Although his career hasn’t been traditional, Soren said his experiences, particularly on the international circuit, have helped open his eyes to the opportunities in front of him.

They might be a little outside the box, but sometimes those are the best pitches to throw.

“Obviously the main goal when you get drafted out of college is to play in the big leagues,” Soren said. “Everybody has their different paths in life. I saw early on, once I really got to play abroad, especially in South Africa, there was a bigger purpose.”

For Soren, that purpose means helping others as much and as often as possible. He said he’s seen the game grow everywhere he’s been, whether that’s villages in Israel, which he and his teammates visited, or around the horn of Africa.

“When I lived abroad, you see how much of a factor America is, really, on everyone else,” Soren said. “It’s pop culture, music, movies, sports, and when you have a thing that connects as much as baseball, these kids are like, ‘America, that’s the land of opportunity. This is the sport of the land of opportunity.’”

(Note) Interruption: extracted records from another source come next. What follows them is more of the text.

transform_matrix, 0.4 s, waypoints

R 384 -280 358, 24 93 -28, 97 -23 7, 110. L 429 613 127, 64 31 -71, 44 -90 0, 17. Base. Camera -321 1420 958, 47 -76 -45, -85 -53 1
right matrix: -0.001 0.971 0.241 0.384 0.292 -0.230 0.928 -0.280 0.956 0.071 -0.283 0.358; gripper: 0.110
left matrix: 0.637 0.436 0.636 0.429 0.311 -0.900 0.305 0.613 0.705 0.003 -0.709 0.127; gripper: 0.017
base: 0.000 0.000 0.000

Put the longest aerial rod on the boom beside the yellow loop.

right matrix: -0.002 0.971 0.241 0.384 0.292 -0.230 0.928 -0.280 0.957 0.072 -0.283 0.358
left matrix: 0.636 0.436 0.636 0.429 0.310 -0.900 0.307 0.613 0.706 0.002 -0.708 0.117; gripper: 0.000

As with most of his endeavors, Soren, who also coaches the Pro Diamond Select travel team on Long Island, has made the fundraising drive an international effort.

Adelphi baseball assistant and fellow Pro Diamond Select coach Zach Goldstein worked with Soren on the Long Island drive, while former teammate Jaz Shergill started his own drive in Toronto. Miles October, who owns the company Play Sport4Life and brought Soren to Cape Town in 2015, is paying for the shipments to South Africa.

“We want to be good people and show support for all the people that are trying to play baseball and trying to be in sports,” Goldstein said. “Matt’s a great role model and it’s cool to do this with him.”

Soren said he still hopes to pitch in the majors, but added that the last few months have been lifechanging. He’ll be back on the road in September, when Israel competes in the A Pool tournament of the European Championships, and said he's still acceptingt donations at Cove Sports Academy in Glen Cove, working to eventually expand the equipment drive to more countries.

“These kids, it’s going to change their lives, it really will,” Soren said. “I’ve seen it firsthand, when I just brought them one of my gloves. This is enough to field leagues, which makes it well worth it.”